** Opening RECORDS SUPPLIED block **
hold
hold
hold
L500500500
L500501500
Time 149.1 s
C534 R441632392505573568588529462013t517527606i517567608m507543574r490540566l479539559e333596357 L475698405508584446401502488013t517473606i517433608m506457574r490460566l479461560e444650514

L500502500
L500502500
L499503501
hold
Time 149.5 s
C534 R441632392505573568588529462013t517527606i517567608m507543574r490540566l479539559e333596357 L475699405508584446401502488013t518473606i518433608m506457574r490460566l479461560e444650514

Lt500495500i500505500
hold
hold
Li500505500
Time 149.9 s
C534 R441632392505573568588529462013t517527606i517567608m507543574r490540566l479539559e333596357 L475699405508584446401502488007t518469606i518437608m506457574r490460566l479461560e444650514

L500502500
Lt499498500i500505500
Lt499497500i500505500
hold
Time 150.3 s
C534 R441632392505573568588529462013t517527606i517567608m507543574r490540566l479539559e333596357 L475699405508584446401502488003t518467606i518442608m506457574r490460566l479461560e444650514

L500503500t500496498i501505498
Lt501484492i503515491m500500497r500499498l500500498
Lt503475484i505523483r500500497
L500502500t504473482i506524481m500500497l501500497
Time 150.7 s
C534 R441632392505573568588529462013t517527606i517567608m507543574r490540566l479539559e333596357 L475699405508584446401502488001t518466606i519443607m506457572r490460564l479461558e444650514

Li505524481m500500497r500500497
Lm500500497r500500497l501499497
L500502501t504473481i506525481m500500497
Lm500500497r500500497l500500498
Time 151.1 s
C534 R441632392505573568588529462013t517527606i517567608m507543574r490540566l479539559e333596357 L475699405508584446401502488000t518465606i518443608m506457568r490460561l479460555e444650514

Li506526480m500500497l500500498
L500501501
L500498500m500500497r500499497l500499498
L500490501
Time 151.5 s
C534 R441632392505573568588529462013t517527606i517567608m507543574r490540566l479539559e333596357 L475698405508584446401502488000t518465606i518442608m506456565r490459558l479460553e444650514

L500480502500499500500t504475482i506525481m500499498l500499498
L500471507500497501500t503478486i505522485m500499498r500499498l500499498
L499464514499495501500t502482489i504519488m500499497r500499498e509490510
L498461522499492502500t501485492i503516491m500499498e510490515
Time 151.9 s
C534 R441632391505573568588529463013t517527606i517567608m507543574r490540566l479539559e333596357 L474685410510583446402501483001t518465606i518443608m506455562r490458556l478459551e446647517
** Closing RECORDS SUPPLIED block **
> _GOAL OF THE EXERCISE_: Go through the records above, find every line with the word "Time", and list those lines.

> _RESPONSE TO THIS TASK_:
Time 149.1 s
Time 149.5 s
Time 149.9 s
Time 150.3 s
Time 150.7 s
Time 151.1 s
Time 151.5 s
Time 151.9 s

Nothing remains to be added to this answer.